Related forms and where to double check the rules
- Pair Form 1094‑B with Form 1095‑B for MEC reporting.
- If you are an Applicable Large Employer, you likely use Forms 1094‑C/1095‑C instead.
- Marketplaces report on 1095‑A.
- The IRS keeps the official instructions for 1094‑B/1095‑B updated online, including furnishing options and dates.

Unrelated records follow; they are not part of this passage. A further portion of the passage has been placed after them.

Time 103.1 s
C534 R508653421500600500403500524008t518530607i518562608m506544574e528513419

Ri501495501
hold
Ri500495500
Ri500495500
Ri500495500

Where Accountably Fits, If You Need Help
You might not need outside help, and that is fine. If your team is slammed during busy season, Accountably can support the work behind the scenes, from standardizing 1095‑B workpapers to reconciling Line 9 counts and preparing AIR‑ready files. We are a U.S.‑led partner that focuses on disciplined delivery, predictable turnaround, and layered review so partners do not get trapped in last‑minute checks. Use us only where it truly helps your calendar and quality bar.
FAQs
What is the 1094‑B form in simple terms
It is the IRS transmittal cover that identifies the filer, provides a contact, and reports the total number of attached 1095‑B statements for the year. Think of it as the cover on your ACA package, and the IRS uses it to reconcile the batch to your EIN.
What is a 1094 form for in general
A 1094 form, whether B or C, summarizes a set of ACA statements for the IRS and certifies key details about the submission. It is how the agency ties individual statements to the entity that filed them, and how questions reach the right contact.
Do I need a 1095‑B to file my personal tax return
No. You do not need 1095‑B to file your individual tax return. Keep it for your records in case you need to verify coverage, and contact the issuer if the information seems off.
Who is required to file 1094 and 1095
Issuers of insured coverage, government program sponsors, and certain self‑insured plan sponsors file the 1094‑B/1095‑B set. Applicable Large Employers generally use the C‑series instead. If you are at 10 or more total returns for the year, you must e‑file through AIR.
Conclusion
Form 1094‑B is short, and that is the trap. The form looks simple, so teams skip the double checks that keep submissions clean. If you confirm identity lines, reconcile Line 9, choose the right filing method, and plan your calendar around the real IRS dates, you will ship a clean ACA package and move on with your month. When in doubt, bring your procedures up to the 10‑return e‑file era, post the website furnishing notice on time if you use it, and keep a correction path ready. That is how you protect clients, avoid penalties, and keep your weekends.